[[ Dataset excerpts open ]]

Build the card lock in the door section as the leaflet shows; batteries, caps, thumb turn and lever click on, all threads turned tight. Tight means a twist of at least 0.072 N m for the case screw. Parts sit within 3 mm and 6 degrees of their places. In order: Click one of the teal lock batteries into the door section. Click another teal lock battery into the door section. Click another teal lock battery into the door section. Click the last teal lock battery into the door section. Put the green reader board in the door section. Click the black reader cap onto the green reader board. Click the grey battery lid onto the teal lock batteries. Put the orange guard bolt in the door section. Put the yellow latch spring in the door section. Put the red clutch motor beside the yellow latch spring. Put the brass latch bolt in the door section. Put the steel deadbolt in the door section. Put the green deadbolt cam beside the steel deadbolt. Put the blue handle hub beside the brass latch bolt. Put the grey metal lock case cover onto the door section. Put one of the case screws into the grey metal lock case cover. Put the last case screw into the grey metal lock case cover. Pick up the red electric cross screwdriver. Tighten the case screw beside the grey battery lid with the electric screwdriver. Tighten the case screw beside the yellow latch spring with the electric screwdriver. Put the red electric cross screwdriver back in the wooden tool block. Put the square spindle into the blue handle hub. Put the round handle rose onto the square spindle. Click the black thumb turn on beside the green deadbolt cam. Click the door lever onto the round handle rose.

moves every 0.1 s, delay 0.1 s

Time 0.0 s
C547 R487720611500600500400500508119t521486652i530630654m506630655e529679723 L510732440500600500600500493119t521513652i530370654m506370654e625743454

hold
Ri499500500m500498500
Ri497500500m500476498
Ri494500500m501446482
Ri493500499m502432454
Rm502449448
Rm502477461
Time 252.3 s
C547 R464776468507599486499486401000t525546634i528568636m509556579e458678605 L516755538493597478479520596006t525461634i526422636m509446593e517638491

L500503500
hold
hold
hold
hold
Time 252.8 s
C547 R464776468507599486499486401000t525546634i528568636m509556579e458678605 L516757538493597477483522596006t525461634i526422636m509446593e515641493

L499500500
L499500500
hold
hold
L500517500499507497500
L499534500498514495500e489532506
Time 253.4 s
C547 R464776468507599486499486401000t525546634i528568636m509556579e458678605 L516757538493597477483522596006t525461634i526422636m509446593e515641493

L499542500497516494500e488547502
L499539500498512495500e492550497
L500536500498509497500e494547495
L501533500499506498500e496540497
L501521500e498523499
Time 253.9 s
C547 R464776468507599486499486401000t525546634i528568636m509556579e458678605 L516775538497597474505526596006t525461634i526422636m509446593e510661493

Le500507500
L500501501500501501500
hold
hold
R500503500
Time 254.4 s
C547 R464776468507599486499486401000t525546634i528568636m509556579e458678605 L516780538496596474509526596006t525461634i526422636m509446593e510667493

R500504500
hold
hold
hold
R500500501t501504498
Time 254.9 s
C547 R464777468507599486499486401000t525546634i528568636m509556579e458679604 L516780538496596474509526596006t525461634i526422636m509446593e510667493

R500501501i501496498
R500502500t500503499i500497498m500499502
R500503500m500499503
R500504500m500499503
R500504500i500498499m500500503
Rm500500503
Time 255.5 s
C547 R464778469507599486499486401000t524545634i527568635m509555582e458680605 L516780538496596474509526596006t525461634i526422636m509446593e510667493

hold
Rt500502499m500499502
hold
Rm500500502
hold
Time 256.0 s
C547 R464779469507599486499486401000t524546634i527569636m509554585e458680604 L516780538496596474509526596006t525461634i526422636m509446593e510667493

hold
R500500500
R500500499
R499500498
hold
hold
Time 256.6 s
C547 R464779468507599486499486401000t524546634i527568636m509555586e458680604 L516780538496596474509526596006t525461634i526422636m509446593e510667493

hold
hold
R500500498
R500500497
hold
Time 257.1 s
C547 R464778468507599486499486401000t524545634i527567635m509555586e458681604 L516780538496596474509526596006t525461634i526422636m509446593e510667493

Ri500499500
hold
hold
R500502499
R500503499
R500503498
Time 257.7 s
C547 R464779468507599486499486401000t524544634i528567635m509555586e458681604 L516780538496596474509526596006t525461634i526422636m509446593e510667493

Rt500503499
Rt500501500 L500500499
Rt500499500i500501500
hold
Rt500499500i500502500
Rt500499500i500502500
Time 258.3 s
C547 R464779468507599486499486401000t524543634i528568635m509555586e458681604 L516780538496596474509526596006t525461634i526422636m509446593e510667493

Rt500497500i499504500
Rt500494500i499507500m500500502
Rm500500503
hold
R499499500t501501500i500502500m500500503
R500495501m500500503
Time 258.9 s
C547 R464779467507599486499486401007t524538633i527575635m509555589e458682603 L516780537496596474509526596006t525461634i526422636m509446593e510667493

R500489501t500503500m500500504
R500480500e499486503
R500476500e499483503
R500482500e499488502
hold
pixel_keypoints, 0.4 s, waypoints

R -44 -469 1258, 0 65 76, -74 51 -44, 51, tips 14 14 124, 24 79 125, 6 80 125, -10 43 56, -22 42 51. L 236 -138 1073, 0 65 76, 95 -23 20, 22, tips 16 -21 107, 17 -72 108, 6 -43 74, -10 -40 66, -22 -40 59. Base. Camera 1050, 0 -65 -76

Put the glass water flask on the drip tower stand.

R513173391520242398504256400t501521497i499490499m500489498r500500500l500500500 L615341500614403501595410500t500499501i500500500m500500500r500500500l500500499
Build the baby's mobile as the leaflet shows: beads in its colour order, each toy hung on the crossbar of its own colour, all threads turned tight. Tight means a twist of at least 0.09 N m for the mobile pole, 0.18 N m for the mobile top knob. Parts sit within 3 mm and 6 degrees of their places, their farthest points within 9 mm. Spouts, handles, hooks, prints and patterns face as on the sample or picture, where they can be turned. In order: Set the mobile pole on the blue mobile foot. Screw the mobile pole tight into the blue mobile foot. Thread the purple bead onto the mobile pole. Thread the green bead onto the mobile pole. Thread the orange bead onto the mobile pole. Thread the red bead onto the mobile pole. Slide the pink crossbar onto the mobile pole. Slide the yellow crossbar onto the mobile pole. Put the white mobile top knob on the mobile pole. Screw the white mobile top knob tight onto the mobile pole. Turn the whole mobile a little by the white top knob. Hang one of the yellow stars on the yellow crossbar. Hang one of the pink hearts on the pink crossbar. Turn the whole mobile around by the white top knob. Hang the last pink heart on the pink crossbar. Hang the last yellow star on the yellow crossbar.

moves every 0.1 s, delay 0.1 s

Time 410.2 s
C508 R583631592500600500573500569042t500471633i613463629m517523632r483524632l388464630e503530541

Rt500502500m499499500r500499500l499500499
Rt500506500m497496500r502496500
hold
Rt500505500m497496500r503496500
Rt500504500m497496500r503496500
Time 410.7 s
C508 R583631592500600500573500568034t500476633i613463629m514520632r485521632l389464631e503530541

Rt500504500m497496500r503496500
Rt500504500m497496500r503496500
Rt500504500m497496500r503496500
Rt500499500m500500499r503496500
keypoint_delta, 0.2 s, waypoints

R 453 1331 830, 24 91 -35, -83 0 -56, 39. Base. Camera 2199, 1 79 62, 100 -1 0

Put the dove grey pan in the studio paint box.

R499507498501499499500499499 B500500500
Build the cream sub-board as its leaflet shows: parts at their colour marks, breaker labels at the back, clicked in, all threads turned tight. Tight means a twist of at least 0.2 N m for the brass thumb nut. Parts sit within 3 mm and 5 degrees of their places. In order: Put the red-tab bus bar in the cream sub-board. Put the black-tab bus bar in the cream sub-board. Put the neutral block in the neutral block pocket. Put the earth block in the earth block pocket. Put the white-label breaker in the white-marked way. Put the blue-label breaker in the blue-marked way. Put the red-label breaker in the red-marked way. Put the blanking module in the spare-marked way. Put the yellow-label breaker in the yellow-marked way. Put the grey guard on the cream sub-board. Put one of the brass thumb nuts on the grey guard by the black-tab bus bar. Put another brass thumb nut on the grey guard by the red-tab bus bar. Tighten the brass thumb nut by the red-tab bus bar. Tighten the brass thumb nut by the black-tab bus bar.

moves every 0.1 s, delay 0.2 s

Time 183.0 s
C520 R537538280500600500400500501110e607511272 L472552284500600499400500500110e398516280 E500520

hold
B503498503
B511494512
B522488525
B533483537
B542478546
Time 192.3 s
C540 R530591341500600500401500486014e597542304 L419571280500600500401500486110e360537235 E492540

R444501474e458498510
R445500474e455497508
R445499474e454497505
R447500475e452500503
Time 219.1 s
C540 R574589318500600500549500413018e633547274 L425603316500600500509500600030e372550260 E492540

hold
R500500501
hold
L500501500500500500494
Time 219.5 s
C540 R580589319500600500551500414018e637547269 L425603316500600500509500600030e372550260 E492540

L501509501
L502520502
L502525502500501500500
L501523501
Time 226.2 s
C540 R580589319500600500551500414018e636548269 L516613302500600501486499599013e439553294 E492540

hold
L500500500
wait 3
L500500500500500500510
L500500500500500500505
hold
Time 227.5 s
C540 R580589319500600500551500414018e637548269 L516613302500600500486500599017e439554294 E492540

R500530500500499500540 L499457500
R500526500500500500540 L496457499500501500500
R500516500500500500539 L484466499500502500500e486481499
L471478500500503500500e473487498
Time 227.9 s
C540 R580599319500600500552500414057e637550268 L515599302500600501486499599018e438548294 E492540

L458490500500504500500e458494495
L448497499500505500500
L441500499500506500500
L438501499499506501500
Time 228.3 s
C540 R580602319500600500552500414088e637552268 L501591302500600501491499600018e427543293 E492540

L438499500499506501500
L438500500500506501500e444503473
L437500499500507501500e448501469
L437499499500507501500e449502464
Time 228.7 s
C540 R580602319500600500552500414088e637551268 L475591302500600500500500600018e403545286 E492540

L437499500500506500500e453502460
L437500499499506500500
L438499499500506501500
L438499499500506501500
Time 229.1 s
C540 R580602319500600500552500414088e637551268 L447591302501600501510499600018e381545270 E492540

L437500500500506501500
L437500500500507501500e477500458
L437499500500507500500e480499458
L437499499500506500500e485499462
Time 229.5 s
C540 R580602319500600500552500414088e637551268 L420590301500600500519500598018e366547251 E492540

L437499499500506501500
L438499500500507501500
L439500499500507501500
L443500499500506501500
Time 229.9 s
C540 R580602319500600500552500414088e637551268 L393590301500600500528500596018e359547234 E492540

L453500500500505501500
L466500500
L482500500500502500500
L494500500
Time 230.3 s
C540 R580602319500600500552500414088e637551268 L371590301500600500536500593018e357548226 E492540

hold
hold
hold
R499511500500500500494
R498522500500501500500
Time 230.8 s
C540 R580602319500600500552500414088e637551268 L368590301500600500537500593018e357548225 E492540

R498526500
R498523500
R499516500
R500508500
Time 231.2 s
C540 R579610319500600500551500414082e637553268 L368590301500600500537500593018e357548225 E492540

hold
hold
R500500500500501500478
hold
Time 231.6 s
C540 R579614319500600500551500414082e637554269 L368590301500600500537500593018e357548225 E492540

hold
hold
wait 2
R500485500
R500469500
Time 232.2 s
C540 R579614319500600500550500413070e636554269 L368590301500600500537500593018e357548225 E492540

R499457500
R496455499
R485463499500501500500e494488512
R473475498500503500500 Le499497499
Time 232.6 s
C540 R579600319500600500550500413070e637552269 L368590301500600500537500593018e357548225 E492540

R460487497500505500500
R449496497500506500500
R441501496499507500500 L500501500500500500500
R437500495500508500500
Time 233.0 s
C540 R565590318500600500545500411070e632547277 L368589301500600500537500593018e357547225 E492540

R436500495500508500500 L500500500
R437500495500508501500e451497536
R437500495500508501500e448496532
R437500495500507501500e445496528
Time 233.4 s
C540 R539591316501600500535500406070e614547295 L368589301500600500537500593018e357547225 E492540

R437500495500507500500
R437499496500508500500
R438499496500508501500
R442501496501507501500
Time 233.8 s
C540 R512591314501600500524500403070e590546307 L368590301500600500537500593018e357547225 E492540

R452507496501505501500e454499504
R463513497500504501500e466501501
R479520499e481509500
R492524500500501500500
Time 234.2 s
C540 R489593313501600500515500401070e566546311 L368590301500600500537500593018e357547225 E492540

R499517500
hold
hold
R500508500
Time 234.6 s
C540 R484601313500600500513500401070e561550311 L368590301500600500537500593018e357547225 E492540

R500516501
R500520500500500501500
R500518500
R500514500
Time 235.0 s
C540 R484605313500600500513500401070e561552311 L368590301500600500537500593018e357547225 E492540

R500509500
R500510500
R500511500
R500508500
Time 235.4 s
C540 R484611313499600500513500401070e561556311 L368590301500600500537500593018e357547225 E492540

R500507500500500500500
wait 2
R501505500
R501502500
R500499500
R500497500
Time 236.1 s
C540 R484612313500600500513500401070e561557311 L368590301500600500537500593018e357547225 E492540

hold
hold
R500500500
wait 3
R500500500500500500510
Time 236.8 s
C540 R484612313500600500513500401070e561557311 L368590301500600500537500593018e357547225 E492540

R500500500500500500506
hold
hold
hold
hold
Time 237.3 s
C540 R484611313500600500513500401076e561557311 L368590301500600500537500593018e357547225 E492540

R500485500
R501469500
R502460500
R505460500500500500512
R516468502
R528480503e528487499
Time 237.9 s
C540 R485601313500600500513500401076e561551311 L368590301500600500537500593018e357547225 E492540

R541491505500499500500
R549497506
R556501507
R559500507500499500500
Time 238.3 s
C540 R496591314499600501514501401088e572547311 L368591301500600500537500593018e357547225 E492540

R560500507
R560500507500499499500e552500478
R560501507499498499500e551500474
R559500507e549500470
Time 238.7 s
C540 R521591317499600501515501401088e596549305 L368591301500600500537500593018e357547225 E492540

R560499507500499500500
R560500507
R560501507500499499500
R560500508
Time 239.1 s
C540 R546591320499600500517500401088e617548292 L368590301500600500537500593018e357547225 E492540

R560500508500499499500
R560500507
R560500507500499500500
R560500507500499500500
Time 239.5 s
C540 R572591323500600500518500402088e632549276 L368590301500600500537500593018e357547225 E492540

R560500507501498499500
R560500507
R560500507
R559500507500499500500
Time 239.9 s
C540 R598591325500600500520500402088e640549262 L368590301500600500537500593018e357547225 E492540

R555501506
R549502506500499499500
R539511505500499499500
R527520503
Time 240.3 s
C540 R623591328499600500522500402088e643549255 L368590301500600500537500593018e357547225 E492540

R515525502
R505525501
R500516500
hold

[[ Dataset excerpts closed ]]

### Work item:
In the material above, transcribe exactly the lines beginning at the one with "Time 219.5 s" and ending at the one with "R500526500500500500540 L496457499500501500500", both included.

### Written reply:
Time 219.5 s
C540 R580589319500600500551500414018e637547269 L425603316500600500509500600030e372550260 E492540

L501509501
L502520502
L502525502500501500500
L501523501
Time 226.2 s
C540 R580589319500600500551500414018e636548269 L516613302500600501486499599013e439553294 E492540

hold
L500500500
wait 3
L500500500500500500510
L500500500500500500505
hold
Time 227.5 s
C540 R580589319500600500551500414018e637548269 L516613302500600500486500599017e439554294 E492540

R500530500500499500540 L499457500
R500526500500500500540 L496457499500501500500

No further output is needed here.